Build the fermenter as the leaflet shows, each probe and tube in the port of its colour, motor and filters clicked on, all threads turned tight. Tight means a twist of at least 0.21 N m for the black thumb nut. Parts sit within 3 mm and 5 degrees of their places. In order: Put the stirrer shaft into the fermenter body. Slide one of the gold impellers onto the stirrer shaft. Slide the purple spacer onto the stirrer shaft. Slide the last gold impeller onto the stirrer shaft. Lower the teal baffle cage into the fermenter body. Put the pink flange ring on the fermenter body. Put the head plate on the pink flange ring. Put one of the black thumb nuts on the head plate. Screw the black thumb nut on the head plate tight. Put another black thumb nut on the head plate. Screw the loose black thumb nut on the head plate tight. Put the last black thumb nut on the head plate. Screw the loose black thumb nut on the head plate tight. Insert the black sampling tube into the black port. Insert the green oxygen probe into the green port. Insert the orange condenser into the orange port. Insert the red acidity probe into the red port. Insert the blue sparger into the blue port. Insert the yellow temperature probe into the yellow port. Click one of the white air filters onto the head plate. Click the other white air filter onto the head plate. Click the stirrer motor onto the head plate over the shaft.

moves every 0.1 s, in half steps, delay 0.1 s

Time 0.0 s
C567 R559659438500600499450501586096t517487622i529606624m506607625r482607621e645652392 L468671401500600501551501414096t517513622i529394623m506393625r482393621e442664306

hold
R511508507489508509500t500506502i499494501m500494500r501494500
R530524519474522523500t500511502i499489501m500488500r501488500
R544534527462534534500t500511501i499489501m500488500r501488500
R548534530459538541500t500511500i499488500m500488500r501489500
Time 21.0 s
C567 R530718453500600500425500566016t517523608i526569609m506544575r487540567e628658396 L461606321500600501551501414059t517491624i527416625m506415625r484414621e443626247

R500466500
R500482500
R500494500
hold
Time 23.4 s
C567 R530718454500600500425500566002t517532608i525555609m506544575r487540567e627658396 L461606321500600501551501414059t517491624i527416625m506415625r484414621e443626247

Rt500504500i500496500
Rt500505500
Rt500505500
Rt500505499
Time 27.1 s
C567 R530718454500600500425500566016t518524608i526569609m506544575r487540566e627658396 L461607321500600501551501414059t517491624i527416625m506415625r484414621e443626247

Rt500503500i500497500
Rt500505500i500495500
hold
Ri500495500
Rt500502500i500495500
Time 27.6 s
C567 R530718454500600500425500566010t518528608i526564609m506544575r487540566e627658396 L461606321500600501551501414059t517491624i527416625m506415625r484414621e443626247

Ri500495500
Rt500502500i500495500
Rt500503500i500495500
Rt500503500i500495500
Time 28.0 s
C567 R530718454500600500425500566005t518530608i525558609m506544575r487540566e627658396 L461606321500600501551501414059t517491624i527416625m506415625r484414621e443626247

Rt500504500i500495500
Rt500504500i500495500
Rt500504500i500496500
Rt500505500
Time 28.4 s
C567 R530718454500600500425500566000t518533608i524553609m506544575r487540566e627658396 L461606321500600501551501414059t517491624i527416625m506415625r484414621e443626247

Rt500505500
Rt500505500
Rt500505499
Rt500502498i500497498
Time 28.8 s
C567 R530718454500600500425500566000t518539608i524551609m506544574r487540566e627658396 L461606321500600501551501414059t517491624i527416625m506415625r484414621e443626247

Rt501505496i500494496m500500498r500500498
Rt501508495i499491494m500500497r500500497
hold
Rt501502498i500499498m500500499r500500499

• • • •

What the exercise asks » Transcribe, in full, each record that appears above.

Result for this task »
Build the fermenter as the leaflet shows, each probe and tube in the port of its colour, motor and filters clicked on, all threads turned tight. Tight means a twist of at least 0.21 N m for the black thumb nut. Parts sit within 3 mm and 5 degrees of their places. In order: Put the stirrer shaft into the fermenter body. Slide one of the gold impellers onto the stirrer shaft. Slide the purple spacer onto the stirrer shaft. Slide the last gold impeller onto the stirrer shaft. Lower the teal baffle cage into the fermenter body. Put the pink flange ring on the fermenter body. Put the head plate on the pink flange ring. Put one of the black thumb nuts on the head plate. Screw the black thumb nut on the head plate tight. Put another black thumb nut on the head plate. Screw the loose black thumb nut on the head plate tight. Put the last black thumb nut on the head plate. Screw the loose black thumb nut on the head plate tight. Insert the black sampling tube into the black port. Insert the green oxygen probe into the green port. Insert the orange condenser into the orange port. Insert the red acidity probe into the red port. Insert the blue sparger into the blue port. Insert the yellow temperature probe into the yellow port. Click one of the white air filters onto the head plate. Click the other white air filter onto the head plate. Click the stirrer motor onto the head plate over the shaft.

moves every 0.1 s, in half steps, delay 0.1 s

Time 0.0 s
C567 R559659438500600499450501586096t517487622i529606624m506607625r482607621e645652392 L468671401500600501551501414096t517513622i529394623m506393625r482393621e442664306

hold
R511508507489508509500t500506502i499494501m500494500r501494500
R530524519474522523500t500511502i499489501m500488500r501488500
R544534527462534534500t500511501i499489501m500488500r501488500
R548534530459538541500t500511500i499488500m500488500r501489500
Time 21.0 s
C567 R530718453500600500425500566016t517523608i526569609m506544575r487540567e628658396 L461606321500600501551501414059t517491624i527416625m506415625r484414621e443626247

R500466500
R500482500
R500494500
hold
Time 23.4 s
C567 R530718454500600500425500566002t517532608i525555609m506544575r487540567e627658396 L461606321500600501551501414059t517491624i527416625m506415625r484414621e443626247

Rt500504500i500496500
Rt500505500
Rt500505500
Rt500505499
Time 27.1 s
C567 R530718454500600500425500566016t518524608i526569609m506544575r487540566e627658396 L461607321500600501551501414059t517491624i527416625m506415625r484414621e443626247

Rt500503500i500497500
Rt500505500i500495500
hold
Ri500495500
Rt500502500i500495500
Time 27.6 s
C567 R530718454500600500425500566010t518528608i526564609m506544575r487540566e627658396 L461606321500600501551501414059t517491624i527416625m506415625r484414621e443626247

Ri500495500
Rt500502500i500495500
Rt500503500i500495500
Rt500503500i500495500
Time 28.0 s
C567 R530718454500600500425500566005t518530608i525558609m506544575r487540566e627658396 L461606321500600501551501414059t517491624i527416625m506415625r484414621e443626247

Rt500504500i500495500
Rt500504500i500495500
Rt500504500i500496500
Rt500505500
Time 28.4 s
C567 R530718454500600500425500566000t518533608i524553609m506544575r487540566e627658396 L461606321500600501551501414059t517491624i527416625m506415625r484414621e443626247

Rt500505500
Rt500505500
Rt500505499
Rt500502498i500497498
Time 28.8 s
C567 R530718454500600500425500566000t518539608i524551609m506544574r487540566e627658396 L461606321500600501551501414059t517491624i527416625m506415625r484414621e443626247

Rt501505496i500494496m500500498r500500498
Rt501508495i499491494m500500497r500500497
hold
Rt501502498i500499498m500500499r500500499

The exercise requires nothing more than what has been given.